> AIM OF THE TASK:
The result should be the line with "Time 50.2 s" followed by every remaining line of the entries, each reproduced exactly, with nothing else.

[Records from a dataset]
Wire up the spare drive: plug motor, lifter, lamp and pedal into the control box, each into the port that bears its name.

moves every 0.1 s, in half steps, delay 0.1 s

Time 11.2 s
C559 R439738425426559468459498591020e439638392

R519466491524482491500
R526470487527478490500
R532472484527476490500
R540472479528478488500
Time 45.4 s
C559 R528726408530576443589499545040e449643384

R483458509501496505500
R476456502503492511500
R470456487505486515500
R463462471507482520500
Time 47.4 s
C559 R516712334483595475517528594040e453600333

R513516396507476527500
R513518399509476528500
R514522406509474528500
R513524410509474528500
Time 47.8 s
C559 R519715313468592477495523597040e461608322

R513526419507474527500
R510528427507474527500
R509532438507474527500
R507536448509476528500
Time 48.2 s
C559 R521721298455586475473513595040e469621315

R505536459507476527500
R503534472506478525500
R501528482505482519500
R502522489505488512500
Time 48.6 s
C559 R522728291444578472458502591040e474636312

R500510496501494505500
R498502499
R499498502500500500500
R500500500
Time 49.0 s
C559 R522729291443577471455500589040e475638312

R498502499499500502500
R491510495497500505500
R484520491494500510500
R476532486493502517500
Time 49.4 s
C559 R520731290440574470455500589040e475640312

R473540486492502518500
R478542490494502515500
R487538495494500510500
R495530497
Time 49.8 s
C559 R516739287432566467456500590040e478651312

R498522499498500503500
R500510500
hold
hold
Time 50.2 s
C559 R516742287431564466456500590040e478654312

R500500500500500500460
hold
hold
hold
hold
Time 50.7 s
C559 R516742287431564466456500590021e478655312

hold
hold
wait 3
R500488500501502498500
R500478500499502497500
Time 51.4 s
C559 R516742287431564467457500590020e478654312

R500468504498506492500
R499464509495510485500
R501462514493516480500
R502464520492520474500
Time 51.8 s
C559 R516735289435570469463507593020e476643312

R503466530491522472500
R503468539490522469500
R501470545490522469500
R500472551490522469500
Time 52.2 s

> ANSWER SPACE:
Time 50.2 s
C559 R516742287431564466456500590040e478654312

R500500500500500500460
hold
hold
hold
hold
Time 50.7 s
C559 R516742287431564466456500590021e478655312

hold
hold
wait 3
R500488500501502498500
R500478500499502497500
Time 51.4 s
C559 R516742287431564467457500590020e478654312

R500468504498506492500
R499464509495510485500
R501462514493516480500
R502464520492520474500
Time 51.8 s
C559 R516735289435570469463507593020e476643312

R503466530491522472500
R503468539490522469500
R501470545490522469500
R500472551490522469500
Time 52.2 s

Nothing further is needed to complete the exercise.